Managing a large complex environment with ever-changing operational states is challenging, to assist, NMIS as a Network Management System which is performing performance management and fault management simultaneously monitors the health and operational status of devices and creates several individual metrics as well as an overall metric for each device. This article explains what those metrics are and what they mean.

Summary

Consider this in the context that a network device offers a service, the service it offers is connectivity, while a router or switch is up and all the interfaces are available, it is truly up, and when it has no CPU load it is healthy, as the interfaces get utilised and the CPU is busy, it has less capacity remaining. The following statistics are considered part of the health of the device:

  • Reachability – is it up or not;
  • Availability – interface availability of all interfaces which are supposed to be up;
  • Response Time;
  • CPU;
  • Memory;

All of these metrics are weighted and a health metric is created. This metric, when compared over time, should always indicate the relative health of the device. Interfaces which aren’t being used should be shut down so that the health metric remains realistic. The exact calculations can be seen in the runReach subroutine in nmis.pl.

Metric Details

Many people wanted network availability and many tools generated availability based on ping statistics and claimed success. This, however, was a poor solution, for example, the switch running the management server could be down and the management server would report that the whole network was down, which of course it wasn’t. OR worse, a device would be responding to a PING but many of its interfaces were down, so while it was reachable, it wasn’t really available.

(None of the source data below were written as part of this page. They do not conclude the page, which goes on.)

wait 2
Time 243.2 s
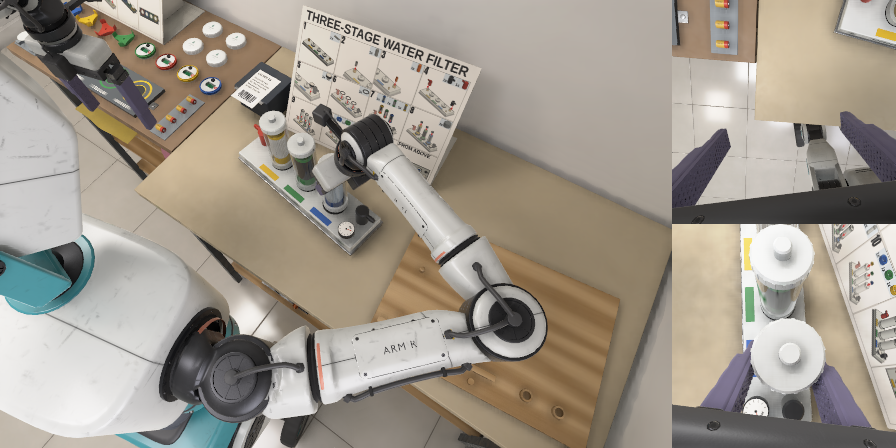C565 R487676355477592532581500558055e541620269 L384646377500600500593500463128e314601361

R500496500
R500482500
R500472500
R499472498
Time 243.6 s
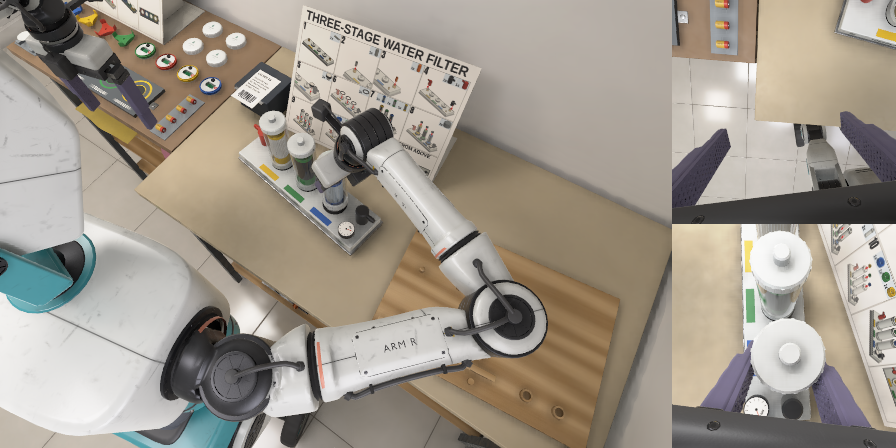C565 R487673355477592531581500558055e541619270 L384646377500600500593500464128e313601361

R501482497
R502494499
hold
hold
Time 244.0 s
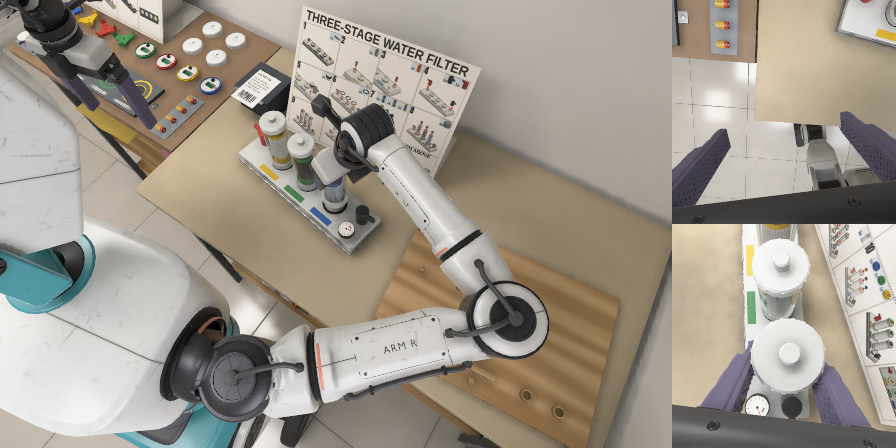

So, it was determined that NMIS would use Reachability, Availability and Health to represent the network. Reachability being the pingability of device, Availability being (in the context of network gear) the interfaces which should be up, being up or not, e.g. interfaces which are “no shutdown” (ifAdminStatus = up) should be up, so a device with 10 interfaces of ifAdminStatus = up and ifOperStatus = up for 9 interfaces, the device would be 90% available.

Health is a composite metric, made up of many things depending on the device, router, CPU, memory. Something interesting here is that part of the health is made up of an inverse of interface utilisation, so an interface which has no utilisation will have a high health component, an interface which is highly utilised will reduce that metric. So the health is a reflection of load on the device and will be very dynamic.

The overall metric of a device is a composite metric made up of weighted values of the other metrics being collected. The formula for this is configurable so you can weight Reachability to be higher than it currently is, or lower, your choice.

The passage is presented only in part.